True, it is, but probably not a big worry. And my point is the 0.94 voltage drop is L-N, so if the voltage is at that level due to heavy load, that would leave approx 0.97 L-E voltage drop.

 

[John D v2.0]

"""350A 'genuine load' on the network will result in a fall in 'supply voltage' which is almost (**) 10 times greater than that due to a 35A fault current in a 6A local lighting circuit."""
Oh yeah I see what you mean, if someone else's lighting circuit shorts at the end of the cable, the dip in voltage would not be significant. Same as them turning their shower on.

 

[JohnW2]

True, it is, but probably not a big worry. And my point is the 0.94 voltage drop is L-N, so if the voltage is at that level due to heavy load, that would leave approx 0.97 L-E voltage drop.

Yes, but you could only vthink about taking that into account if the regs distinguished between different earthing systems. As things stand, the same value of Cmin applies to all earthing systems, and for TN-C-S, 'N' and 'E' are obviously the same thing.

Kind Regards, John

 

[JohnW2]

Oh yeah I see what you mean, if someone else's lighting circuit shorts at the end of the cable, the dip in voltage would not be significant. Same as them turning their shower on.

Indeed, but I wish you wouldn't keep talking about these incredibly unlikely scenarios of co-incidental simultaneous L-E faults in different properties I would say that someone turning on a shower somewhere on the LV network would.could have much the same effect on voltages (everywhere) as would someone else's light circuit developing an L-E 'short'!

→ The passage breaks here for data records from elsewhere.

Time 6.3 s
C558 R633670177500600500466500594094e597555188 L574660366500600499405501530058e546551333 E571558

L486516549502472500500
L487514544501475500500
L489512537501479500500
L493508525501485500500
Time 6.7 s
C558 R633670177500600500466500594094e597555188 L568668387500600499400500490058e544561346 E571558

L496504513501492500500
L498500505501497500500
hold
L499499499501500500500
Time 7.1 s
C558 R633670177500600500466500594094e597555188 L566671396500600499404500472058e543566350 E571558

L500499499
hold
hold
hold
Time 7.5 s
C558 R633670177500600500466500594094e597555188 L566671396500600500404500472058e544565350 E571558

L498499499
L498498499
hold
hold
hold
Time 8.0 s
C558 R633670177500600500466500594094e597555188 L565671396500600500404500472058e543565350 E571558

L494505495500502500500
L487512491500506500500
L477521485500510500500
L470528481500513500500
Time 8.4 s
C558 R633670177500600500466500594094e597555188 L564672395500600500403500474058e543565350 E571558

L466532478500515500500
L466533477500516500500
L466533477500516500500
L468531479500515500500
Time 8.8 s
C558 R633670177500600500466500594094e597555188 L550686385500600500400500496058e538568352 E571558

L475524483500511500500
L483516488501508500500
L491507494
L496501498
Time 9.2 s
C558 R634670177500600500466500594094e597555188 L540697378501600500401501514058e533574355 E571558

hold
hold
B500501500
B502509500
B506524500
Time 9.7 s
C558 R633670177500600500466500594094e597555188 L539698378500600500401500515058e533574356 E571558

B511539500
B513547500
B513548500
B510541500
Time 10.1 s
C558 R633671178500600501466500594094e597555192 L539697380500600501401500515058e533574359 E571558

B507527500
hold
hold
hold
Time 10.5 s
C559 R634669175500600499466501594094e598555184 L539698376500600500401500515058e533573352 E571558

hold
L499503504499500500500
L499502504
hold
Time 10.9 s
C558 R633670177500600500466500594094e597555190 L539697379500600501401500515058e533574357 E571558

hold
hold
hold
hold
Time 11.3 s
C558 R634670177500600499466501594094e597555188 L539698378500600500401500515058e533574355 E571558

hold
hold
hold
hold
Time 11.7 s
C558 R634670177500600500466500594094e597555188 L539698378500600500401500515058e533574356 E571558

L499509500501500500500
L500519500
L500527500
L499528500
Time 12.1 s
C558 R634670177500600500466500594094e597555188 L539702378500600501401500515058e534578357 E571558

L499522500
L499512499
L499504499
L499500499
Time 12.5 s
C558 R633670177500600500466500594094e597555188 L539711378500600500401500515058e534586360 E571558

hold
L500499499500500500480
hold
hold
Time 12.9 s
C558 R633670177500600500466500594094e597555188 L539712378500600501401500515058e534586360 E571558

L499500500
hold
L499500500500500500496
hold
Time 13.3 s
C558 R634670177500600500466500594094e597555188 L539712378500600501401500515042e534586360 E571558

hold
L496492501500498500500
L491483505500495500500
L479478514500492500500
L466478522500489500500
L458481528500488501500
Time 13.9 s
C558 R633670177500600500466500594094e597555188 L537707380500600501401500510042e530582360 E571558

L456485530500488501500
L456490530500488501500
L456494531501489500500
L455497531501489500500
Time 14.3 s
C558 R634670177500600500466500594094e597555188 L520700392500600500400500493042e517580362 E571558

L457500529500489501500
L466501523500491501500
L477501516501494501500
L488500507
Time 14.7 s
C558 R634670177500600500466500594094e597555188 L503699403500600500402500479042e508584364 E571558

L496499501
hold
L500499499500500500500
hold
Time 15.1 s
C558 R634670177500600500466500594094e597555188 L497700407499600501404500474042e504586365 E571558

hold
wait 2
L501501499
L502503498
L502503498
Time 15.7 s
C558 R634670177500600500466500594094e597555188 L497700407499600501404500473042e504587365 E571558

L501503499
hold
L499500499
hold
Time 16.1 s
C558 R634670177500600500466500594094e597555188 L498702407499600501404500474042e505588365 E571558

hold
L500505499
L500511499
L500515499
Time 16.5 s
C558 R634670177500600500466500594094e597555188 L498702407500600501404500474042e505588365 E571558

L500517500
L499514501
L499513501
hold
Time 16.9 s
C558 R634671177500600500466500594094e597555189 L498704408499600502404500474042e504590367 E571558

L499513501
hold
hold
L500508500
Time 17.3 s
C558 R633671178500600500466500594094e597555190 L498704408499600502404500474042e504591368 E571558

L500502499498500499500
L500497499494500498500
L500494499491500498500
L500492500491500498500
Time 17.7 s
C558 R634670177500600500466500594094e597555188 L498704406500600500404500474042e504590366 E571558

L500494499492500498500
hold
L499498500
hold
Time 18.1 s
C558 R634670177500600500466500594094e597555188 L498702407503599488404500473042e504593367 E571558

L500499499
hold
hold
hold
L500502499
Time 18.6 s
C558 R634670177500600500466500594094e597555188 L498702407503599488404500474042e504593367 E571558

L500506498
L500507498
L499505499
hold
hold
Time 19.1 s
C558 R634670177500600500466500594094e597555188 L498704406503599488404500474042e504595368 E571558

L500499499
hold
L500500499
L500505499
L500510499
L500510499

I'm probably going to go quiet for a bit. All this writing is distracting me from actually exploring vthe maths/physics!

Kind Regards, John

 

[John D v2.0]

Oh originally I was talking about simultaneous faults on multiple circuits in the same property, I'm not sure who mentioned faults in other properties first. Probably just a general misunderstanding.
And even that I only mentioned as the only situation I could possibly fabricate where the circuits might not disconnect in time due to voltage dropping to 150v or whatever the quoted figures were.